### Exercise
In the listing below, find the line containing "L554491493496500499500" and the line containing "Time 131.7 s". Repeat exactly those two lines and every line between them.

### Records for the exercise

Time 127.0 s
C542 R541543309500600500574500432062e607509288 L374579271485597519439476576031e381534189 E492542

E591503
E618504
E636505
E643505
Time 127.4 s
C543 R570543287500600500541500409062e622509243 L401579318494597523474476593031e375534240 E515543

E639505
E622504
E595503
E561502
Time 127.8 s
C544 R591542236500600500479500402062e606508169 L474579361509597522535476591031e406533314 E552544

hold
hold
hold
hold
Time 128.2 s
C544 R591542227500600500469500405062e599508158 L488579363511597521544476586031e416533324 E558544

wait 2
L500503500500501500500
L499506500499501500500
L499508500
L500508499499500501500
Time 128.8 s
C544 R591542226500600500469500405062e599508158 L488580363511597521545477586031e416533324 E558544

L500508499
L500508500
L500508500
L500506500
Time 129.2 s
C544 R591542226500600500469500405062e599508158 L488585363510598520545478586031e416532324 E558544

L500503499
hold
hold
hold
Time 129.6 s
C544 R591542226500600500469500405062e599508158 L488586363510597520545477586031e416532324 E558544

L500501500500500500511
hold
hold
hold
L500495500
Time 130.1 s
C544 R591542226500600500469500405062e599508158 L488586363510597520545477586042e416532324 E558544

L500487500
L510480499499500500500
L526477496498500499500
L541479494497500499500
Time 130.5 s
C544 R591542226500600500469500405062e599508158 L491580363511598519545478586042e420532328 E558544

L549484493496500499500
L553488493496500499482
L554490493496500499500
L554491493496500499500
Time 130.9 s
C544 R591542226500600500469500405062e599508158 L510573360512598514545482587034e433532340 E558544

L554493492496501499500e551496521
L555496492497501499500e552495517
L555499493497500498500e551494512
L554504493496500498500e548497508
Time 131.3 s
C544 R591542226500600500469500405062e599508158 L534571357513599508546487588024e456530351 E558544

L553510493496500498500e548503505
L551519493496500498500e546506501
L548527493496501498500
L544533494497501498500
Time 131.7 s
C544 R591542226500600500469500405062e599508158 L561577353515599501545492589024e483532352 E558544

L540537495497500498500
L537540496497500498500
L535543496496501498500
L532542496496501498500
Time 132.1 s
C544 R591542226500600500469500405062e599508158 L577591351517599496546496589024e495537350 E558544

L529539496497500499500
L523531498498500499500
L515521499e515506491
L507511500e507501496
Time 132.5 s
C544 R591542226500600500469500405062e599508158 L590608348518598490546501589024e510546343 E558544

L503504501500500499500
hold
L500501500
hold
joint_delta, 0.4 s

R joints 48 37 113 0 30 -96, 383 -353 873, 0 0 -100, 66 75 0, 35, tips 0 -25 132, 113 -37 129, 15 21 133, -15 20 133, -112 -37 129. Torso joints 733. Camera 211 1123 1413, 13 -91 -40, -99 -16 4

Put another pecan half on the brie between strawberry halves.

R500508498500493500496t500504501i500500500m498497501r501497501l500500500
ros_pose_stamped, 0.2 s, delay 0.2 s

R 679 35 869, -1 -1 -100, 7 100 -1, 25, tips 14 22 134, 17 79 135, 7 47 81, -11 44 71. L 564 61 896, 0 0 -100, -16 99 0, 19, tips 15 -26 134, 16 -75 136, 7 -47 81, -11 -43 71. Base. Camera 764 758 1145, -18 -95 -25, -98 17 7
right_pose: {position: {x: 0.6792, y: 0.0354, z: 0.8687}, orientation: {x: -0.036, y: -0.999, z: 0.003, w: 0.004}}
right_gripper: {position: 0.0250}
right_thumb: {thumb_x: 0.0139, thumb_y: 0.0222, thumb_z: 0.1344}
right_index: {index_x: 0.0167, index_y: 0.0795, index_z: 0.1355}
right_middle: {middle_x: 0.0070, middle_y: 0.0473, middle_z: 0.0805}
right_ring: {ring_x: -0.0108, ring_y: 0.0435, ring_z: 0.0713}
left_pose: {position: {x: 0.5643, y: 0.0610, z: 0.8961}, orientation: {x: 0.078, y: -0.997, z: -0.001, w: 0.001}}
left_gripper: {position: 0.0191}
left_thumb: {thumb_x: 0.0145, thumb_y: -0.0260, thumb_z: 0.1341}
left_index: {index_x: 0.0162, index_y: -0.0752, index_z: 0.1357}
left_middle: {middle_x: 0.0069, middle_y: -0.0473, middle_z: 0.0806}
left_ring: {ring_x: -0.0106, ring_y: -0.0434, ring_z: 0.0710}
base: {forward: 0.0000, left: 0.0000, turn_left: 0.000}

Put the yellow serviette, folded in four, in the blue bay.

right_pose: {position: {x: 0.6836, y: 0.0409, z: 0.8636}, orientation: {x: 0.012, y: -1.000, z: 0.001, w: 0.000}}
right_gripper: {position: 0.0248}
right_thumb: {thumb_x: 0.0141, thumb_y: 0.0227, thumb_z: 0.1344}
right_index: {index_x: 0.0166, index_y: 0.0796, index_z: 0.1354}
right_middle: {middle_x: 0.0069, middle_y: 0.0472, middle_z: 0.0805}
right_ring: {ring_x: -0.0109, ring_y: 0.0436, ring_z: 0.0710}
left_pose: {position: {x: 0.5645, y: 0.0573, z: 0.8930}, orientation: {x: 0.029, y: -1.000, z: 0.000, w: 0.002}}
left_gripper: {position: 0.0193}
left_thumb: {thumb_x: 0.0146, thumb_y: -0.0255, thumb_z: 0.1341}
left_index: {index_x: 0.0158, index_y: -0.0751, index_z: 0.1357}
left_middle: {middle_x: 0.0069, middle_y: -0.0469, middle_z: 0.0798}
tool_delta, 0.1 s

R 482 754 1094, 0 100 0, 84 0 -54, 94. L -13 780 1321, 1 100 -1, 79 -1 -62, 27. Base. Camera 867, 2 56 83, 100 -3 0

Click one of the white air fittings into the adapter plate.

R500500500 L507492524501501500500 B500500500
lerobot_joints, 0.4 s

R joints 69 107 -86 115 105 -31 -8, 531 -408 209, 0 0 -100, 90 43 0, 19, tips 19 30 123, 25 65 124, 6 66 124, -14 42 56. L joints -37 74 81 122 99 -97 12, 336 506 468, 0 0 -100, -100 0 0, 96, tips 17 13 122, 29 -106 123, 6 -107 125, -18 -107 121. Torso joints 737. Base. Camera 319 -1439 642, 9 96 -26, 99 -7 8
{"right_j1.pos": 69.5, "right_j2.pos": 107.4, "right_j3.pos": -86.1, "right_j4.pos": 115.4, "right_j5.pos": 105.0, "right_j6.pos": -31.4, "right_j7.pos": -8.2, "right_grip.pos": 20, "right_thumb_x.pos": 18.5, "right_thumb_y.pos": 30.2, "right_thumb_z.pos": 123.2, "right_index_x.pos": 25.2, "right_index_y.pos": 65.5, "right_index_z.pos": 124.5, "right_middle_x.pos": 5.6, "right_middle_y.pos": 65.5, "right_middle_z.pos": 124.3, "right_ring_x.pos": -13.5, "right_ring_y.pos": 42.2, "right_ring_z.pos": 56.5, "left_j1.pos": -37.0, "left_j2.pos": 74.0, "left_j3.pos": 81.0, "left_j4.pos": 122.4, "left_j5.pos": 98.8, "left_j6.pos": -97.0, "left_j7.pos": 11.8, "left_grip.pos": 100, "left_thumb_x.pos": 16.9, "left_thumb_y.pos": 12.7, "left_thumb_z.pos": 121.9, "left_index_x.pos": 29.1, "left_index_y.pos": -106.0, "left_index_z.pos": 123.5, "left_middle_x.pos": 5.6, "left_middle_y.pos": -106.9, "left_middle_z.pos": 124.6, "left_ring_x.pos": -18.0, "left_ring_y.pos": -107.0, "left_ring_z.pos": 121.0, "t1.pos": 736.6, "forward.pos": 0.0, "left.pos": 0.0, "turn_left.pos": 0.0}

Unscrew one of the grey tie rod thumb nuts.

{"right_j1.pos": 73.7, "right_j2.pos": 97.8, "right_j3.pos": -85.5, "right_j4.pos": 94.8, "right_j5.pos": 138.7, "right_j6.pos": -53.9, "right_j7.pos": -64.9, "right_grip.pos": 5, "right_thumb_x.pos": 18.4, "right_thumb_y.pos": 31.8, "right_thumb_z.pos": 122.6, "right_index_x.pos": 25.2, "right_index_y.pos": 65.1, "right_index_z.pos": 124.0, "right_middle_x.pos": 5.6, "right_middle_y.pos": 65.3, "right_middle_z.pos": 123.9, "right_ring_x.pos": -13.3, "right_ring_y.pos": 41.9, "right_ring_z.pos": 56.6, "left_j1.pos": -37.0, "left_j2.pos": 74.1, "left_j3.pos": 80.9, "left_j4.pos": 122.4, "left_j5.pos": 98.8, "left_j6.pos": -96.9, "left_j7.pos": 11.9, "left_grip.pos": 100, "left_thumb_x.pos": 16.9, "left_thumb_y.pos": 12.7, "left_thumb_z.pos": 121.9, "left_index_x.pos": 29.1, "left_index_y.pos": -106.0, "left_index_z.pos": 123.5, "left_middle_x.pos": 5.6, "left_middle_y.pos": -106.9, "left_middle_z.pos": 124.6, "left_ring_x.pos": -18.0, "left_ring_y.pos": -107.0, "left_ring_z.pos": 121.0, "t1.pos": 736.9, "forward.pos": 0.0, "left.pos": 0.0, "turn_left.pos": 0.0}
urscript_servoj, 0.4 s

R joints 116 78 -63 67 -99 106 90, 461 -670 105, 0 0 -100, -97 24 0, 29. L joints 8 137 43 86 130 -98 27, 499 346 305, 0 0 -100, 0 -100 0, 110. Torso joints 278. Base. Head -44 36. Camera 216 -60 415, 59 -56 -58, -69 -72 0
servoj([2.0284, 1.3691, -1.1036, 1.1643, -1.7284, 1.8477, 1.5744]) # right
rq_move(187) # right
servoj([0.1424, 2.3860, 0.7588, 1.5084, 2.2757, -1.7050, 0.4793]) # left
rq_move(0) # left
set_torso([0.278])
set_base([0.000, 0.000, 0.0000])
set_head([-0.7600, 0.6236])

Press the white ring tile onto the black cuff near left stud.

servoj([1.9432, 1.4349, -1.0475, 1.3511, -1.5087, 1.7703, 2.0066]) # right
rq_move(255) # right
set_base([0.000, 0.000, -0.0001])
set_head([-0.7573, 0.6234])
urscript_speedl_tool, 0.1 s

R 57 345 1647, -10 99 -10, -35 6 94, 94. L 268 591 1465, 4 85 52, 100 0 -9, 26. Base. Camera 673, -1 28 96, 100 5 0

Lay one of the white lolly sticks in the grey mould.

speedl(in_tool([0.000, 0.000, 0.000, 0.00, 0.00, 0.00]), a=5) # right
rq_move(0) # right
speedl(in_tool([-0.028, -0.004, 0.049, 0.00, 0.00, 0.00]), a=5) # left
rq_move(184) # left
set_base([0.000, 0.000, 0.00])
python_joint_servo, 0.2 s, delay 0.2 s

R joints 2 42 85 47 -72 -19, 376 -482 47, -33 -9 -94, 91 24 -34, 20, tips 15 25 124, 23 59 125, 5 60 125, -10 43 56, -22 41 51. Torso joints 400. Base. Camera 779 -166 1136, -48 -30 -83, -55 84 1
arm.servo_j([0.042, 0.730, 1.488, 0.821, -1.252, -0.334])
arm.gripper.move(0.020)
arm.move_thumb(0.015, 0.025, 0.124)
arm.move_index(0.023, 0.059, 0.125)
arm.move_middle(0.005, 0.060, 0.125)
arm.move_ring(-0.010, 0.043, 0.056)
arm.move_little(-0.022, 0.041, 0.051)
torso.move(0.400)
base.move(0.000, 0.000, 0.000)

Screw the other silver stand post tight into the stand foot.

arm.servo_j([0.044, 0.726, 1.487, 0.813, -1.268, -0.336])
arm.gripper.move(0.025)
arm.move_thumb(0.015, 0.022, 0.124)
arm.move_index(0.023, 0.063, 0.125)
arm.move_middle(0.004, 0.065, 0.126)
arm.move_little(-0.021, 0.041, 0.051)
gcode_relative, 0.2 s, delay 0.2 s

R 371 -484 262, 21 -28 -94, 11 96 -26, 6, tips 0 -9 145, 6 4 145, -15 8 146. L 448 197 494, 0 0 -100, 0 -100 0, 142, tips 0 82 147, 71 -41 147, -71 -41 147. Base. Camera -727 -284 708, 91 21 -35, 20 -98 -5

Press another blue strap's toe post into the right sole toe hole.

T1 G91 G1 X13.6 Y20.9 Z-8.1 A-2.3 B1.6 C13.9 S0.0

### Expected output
L554491493496500499500
Time 130.9 s
C544 R591542226500600500469500405062e599508158 L510573360512598514545482587034e433532340 E558544

L554493492496501499500e551496521
L555496492497501499500e552495517
L555499493497500498500e551494512
L554504493496500498500e548497508
Time 131.3 s
C544 R591542226500600500469500405062e599508158 L534571357513599508546487588024e456530351 E558544

L553510493496500498500e548503505
L551519493496500498500e546506501
L548527493496501498500
L544533494497501498500
Time 131.7 s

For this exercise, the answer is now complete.